Known as the outspoken Berkeley, California chef and founder of restaurant Chez Pannise, Alice Waters appeared on The Wall Street Journal's Big Interview last week to talk food, politics and feeding the world as the 40th anniversary of her landmark restaurant nears.
WSJ's Alan Murray asked Ms. Waters about the connection between food and children—a topic she takes quite seriously with her Edible Schoolyard program. "It's impossible for anyone in this country not to see the connection between children and what we grow," said Waters, suggesting that a free lunch program in all schools is a stimulus plan in its own right: Money given to schools for healthy lunches supports farmers actively engaged in caring for the land, lessens the financial burden on parents and ultimately has the possibility of affecting virtually every child in the country, changing their eating habits and relationship with food for the rest of their lives.
Asked about our government's ability to be able to afford to subsidize this idea, Waters says that we are already paying for it in the health care and challenges we face by not investing on the front end with better food for our children, which, she suggests would ultimately lead to more opportunities, healthier communities and a stronger nation instead of our current situation where for the first time, a generation may die sooner than their parents, largely because of diet-related illnesses.

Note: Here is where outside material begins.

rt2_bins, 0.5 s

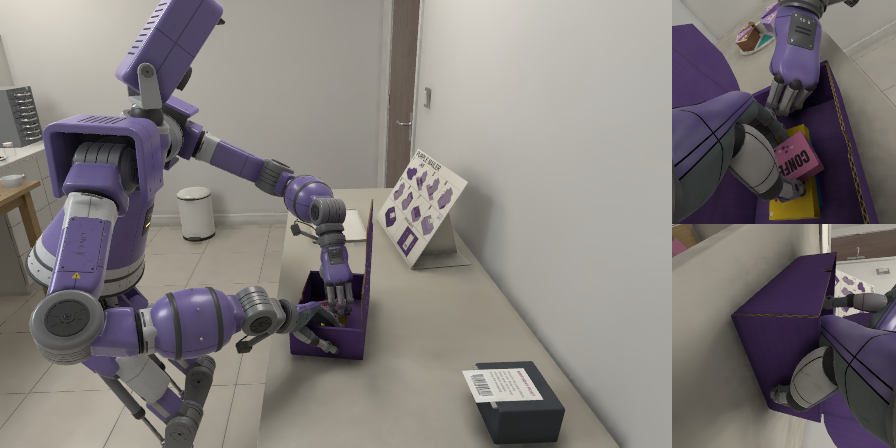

"Real elitism is having 6 or 8 corporations running our food system," said Waters when Murray suggested that perhaps her idealistic vision might work in Berkeley, but not the rest of the world. "We're not just eating food, we're eating a set of values," said Waters about what she calls a "delicious revolution" that she thinks can change the way we view food as well as feed everyone. The government is subsidizing many corporate giants whose only interest is in profit, says Waters, which leads to unhappiness and a disconnect to the traditional ways that we've gathered together and taken care of each other. These values, along with real food, have been left behind to make money, and, according to Waters, "we can be very ingenious with solutions if we encourage everybody to participate in that process."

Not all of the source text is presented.